Facebook is once again reminding me that today it is a friend’s birthday. I’m told by the machine, “Send Him Good Thoughts”. Recently, a community member went through a difficult brain surgery. On the day of the operation, people sent “good thoughts” to the family and doctors via social media. What does it mean to send someone good thoughts? I’m a spiritual person, called and even paid to lead a religious community. I have a graduate degree in theology from a well-known university. I’ve studied religion with people from all over the world. I’ve prayed on holy mountains and in sacred valleys. I’m telling you: I have no idea what it means to send someone good thoughts. It’s a meaningless phrase of vapid nonsense which accomplishes nothing whatsoever.
Let’s break this down. The sender sends good thoughts. Don’t put yourself out, sender of benign greetings! It’s nice of you to remember my birthday with your thoughts. I appreciate your thinking.
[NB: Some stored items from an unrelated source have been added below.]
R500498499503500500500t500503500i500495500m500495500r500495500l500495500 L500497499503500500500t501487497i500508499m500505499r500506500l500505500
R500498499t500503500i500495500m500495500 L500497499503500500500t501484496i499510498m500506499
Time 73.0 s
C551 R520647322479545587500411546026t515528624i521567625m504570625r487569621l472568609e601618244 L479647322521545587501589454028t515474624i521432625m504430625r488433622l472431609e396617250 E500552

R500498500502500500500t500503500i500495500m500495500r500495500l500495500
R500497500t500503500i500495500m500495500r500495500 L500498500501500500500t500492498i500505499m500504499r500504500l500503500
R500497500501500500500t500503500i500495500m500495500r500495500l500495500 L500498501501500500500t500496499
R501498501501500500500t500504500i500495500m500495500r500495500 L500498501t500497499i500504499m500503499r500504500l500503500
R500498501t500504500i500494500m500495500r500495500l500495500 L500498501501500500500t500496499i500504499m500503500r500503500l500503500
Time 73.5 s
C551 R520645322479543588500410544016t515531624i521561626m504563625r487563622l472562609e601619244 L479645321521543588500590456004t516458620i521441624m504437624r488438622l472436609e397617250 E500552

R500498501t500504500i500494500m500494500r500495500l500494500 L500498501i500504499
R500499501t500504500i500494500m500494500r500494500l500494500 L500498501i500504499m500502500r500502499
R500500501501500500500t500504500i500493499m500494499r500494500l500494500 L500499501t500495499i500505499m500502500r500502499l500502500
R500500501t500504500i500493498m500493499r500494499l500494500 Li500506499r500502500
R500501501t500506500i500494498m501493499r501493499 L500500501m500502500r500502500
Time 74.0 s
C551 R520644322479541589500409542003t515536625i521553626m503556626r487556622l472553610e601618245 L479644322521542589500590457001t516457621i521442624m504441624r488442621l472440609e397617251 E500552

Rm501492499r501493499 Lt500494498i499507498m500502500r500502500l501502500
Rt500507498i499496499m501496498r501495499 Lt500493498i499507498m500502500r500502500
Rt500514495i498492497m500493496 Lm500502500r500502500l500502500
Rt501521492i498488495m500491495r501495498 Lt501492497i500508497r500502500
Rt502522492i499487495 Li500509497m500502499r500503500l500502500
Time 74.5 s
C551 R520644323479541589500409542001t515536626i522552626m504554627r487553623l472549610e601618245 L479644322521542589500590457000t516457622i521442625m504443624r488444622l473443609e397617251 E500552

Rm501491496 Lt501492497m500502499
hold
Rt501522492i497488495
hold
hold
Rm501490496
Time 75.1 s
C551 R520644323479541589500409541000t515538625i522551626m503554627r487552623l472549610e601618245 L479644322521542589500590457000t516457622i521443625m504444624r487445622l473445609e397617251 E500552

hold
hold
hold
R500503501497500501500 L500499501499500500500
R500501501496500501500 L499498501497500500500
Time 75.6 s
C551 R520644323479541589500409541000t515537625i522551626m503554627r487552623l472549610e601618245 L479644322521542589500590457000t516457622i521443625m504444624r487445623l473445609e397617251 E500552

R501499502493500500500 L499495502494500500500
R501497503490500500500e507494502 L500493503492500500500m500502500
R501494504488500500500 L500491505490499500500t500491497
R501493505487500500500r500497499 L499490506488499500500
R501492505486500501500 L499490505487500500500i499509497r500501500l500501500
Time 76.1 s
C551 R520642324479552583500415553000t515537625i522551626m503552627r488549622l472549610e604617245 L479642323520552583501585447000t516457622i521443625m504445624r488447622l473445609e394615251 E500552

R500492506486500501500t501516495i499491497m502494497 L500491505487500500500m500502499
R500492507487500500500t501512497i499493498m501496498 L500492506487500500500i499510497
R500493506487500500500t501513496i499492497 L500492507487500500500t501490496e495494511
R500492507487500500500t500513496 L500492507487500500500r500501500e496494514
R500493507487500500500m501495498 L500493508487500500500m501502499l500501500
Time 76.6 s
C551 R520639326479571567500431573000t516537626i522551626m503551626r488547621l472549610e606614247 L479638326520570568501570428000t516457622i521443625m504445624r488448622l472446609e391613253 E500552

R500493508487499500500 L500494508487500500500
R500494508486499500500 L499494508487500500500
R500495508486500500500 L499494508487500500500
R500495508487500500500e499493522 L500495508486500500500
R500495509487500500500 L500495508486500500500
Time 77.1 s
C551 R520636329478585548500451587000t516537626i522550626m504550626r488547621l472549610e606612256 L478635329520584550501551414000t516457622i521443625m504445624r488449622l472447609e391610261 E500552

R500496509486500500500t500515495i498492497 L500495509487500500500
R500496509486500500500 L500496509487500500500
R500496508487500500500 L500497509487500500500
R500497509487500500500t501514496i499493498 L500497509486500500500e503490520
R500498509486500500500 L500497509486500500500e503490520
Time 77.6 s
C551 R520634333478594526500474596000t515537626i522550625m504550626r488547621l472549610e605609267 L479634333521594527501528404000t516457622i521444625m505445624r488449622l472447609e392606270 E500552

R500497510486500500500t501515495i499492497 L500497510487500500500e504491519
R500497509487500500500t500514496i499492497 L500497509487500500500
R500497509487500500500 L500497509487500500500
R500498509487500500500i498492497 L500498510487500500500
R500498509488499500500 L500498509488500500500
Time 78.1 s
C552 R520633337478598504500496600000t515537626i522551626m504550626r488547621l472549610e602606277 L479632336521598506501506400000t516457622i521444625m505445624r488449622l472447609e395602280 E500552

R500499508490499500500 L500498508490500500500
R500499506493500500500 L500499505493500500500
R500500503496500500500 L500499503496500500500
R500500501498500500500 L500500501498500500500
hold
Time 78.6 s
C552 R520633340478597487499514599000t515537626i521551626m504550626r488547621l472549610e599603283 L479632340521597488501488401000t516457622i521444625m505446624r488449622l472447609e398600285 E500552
I didn’t want a card or a phone call. Thoughts, good ones, sent throughout the vast soulless medium of the internet will suffice. Yes, good thoughts, that’s what I wanted in this age dripping with hate, negativity, and rage. My day is infinitely better because you thought toward me.
Do you remember when you were a kid and your mom and dad’s birthday rolled around? You might ask, “Mom, what do you want for your birthday?” She might pause for a second and say something like this, “I don’t really want anything at all. You know the best gift you could give me would be for you to go and clean your room or do the dishes after supper tonight.” That’s not what you wanted to hear. Because in your mind, you know best, you know that Mom doesn’t really want what she’s just said. She wants something spectacular. So what do you do? You go outside. Maybe you learn a new trick on your bike. You practice all afternoon jumping off the end of the driveway and landing in the grass. This trick was for her! Or you go back to the kitchen table with crayons and draw a picture which you believe shows how much you love her. In the end, you do some really cool things, but they are the things you wanted to give her and they bear no resemblance to what she really wanted.
At the end of the day, you take mom outside to the front yard and say, “Look, mom, let me show you this trick I learned for you.” Perhaps you rush inside and hand her your drawing in hopes it will go up on the refrigerator. What does mom say? Of course she says thank you, she loves it, but is it what she hoped for? No, it’s not. Is she a little disappointed because no one listened to her? Yes, she is. She wanted a clean kitchen or you to clean your room. You did what you wanted to do. It was ok, but it didn’t really meet mom’s need.
To me, this is the difference between “good thoughts” and “prayers”. Sending “good thoughts” enables us to forget the real needs at hand. If all you’re sending is good thoughts, you give people what you want to give them (which may indeed be nothing) instead of stepping back and allowing God to do God’s thing. No one ever gave their life over ambiguous good thoughts. Good thoughts are worthless because they are rarely matched with good actions.
Good thought people are rarely disappointed because they never take the risk of praying and having those prayers not answered. They live in their well-protected good thought bubbles; where everything seemingly balances out in 140 characters, with the right recycled memes, and an endless supply of others addicted to sharing nothing.